FC Oberneuland
- Full name: Fußball-Club Oberneuland von 1948 e. V.
- Founded: 1948
- Ground: Marko Mock Arena
- Capacity: 5,050
- Owner: Karen Micheli
- Chairman: Birger Winkelvoss
- Manager: Daniel Prause
- League: Bremen-Liga (V)
- 2025–26: Bremen-Liga, 12th of 16
- Website: fcoberneuland.de
| Home colours | Away colours |

= FC Oberneuland =

German football club

FC Oberneuland Bremen von 1948 is a German association football club from the Oberneuland quarter of Bremen, founded on 13 April 1948 in the local inn Zum Dorfkrug as Fußball-Club Oberneuland von 1948. In addition to football, the club has departments for basketball and gymnastics.

==History==
For most of its history FC Oberneuland played as a lower-tier local side until breaking out in the early 1990s and rising rapidly through a series of title wins. By 1994, the club had advanced to the Verbandsliga Bremen (V) and, after a second-place result, went on to capture the division title the following season. They were promoted to the Oberliga Niedersachsen/Bremen (IV) where they played until 2004 when they were dropped to fifth-tier play after league re-organization. Oberneuland returned to fourth division play in the Oberliga Nord in 2006 after their second Verbandsliga title.

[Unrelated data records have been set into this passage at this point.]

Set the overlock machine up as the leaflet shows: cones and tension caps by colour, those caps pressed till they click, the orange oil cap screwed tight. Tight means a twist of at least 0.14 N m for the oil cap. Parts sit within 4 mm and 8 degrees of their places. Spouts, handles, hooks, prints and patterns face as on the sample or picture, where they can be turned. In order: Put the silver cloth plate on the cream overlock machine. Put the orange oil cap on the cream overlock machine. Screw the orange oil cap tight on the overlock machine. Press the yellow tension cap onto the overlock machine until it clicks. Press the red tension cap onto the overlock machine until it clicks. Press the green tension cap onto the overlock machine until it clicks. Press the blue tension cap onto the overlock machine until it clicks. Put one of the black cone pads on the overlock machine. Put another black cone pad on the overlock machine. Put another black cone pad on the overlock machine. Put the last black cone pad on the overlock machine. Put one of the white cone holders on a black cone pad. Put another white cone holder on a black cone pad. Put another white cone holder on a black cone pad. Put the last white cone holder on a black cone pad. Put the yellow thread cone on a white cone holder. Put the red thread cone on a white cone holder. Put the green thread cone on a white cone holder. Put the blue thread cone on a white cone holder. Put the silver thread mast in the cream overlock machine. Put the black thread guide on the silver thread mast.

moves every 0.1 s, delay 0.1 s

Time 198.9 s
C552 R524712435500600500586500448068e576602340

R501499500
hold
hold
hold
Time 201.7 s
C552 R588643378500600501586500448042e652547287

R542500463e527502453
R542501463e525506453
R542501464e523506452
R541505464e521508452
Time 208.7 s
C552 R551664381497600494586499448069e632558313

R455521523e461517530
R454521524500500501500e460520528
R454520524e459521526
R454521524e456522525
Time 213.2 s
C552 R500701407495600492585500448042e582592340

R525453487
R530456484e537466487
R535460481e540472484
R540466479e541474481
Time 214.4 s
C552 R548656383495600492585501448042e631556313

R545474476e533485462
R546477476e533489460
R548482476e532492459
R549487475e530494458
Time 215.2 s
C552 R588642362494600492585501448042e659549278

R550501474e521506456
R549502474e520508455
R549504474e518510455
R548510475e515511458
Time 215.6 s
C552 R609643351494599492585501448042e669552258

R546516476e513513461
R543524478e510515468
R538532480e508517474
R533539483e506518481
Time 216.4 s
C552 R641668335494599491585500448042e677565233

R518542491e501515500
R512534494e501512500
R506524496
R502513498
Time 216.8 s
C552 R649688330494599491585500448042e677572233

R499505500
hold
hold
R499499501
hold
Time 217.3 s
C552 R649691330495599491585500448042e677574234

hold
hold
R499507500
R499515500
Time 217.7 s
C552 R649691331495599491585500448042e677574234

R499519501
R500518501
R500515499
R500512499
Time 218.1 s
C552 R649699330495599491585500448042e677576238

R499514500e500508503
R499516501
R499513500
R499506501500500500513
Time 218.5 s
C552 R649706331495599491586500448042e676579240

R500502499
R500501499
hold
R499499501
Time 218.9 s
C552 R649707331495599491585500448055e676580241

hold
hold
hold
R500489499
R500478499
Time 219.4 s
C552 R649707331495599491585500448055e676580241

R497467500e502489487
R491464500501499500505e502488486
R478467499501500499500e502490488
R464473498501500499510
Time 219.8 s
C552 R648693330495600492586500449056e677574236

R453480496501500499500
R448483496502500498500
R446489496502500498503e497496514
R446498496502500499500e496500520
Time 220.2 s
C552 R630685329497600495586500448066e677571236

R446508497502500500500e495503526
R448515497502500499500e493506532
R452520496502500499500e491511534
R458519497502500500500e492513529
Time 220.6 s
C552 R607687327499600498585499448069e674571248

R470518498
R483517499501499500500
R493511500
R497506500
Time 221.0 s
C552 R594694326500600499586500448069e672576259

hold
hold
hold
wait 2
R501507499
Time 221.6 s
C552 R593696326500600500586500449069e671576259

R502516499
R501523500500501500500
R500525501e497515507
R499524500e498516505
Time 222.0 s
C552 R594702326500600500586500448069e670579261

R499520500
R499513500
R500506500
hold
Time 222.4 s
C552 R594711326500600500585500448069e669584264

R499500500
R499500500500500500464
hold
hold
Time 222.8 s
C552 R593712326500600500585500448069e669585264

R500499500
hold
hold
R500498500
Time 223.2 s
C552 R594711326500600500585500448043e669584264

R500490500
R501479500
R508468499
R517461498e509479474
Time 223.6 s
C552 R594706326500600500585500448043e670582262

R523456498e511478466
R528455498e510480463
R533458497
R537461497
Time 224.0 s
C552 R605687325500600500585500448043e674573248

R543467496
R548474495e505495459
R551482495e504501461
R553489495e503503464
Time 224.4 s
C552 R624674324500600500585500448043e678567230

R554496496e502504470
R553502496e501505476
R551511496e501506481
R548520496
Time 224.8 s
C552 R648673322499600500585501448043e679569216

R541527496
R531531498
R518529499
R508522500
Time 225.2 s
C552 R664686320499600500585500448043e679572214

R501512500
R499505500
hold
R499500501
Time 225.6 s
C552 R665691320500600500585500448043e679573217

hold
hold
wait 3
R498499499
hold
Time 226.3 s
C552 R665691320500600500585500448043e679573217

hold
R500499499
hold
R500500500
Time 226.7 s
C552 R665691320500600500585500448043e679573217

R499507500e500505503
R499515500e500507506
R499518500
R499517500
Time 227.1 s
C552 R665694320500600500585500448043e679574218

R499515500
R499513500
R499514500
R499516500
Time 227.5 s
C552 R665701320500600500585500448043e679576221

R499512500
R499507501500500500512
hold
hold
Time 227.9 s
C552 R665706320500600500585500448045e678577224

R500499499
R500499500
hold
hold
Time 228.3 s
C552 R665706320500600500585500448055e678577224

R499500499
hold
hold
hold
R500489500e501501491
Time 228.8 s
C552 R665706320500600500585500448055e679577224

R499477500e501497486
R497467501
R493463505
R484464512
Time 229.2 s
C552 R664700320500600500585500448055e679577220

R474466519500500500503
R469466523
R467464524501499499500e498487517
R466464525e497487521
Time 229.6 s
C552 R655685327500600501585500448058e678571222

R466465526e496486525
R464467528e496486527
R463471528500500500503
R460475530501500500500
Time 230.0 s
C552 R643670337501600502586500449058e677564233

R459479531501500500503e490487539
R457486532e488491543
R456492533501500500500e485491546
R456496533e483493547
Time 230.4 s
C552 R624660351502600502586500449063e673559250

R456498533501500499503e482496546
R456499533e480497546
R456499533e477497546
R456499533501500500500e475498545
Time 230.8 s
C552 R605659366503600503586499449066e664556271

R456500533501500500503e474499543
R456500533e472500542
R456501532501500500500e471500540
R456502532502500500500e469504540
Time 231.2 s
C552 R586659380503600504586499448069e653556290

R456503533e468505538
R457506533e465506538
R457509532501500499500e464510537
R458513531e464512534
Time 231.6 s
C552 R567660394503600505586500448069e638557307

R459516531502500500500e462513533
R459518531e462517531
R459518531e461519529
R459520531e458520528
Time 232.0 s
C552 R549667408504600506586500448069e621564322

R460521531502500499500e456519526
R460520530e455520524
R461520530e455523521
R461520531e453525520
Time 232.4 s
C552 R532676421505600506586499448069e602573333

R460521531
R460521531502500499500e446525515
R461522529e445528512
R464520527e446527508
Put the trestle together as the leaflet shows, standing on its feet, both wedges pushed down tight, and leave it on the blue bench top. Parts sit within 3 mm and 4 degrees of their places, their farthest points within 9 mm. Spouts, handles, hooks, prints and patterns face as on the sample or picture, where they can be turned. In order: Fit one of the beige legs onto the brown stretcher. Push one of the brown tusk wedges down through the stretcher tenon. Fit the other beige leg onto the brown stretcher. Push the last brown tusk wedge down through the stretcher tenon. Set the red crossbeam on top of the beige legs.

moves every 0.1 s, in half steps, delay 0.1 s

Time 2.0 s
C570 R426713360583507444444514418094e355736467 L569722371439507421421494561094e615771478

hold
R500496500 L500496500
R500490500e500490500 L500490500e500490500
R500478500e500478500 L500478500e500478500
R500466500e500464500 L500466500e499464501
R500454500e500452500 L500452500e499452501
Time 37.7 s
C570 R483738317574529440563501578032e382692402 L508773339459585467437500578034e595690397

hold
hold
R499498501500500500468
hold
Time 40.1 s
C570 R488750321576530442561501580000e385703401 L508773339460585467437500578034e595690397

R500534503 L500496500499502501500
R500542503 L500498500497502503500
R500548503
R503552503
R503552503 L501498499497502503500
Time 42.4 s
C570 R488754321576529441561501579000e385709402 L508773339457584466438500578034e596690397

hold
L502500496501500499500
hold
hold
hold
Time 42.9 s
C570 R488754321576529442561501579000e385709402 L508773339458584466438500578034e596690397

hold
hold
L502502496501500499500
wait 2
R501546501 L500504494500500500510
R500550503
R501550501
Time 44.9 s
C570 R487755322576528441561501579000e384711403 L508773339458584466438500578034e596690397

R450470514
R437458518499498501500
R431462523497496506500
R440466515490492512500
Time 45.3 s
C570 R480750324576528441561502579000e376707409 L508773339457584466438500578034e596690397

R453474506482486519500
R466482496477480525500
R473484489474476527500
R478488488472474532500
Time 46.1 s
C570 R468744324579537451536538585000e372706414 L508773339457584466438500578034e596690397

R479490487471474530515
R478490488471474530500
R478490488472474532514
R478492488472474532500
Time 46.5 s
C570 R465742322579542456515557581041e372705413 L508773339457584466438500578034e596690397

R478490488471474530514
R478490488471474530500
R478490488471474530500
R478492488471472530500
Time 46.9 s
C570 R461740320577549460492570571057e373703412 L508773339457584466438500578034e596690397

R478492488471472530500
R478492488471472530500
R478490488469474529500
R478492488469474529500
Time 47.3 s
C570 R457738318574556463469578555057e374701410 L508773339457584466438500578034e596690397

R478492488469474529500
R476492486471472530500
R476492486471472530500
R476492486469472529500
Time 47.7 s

Bremer Pokal (Bremen Cup) wins in 1993 and 2003 led to the club's participation in the DFB-Pokal (German Cup) where they were eliminated in the first round on both occasions. In 2008, a third Bremer Pokal win again put the team into the German Cup tournament where they beat TuS Koblenz in the opening round before being eliminated by VfL Wolfsburg.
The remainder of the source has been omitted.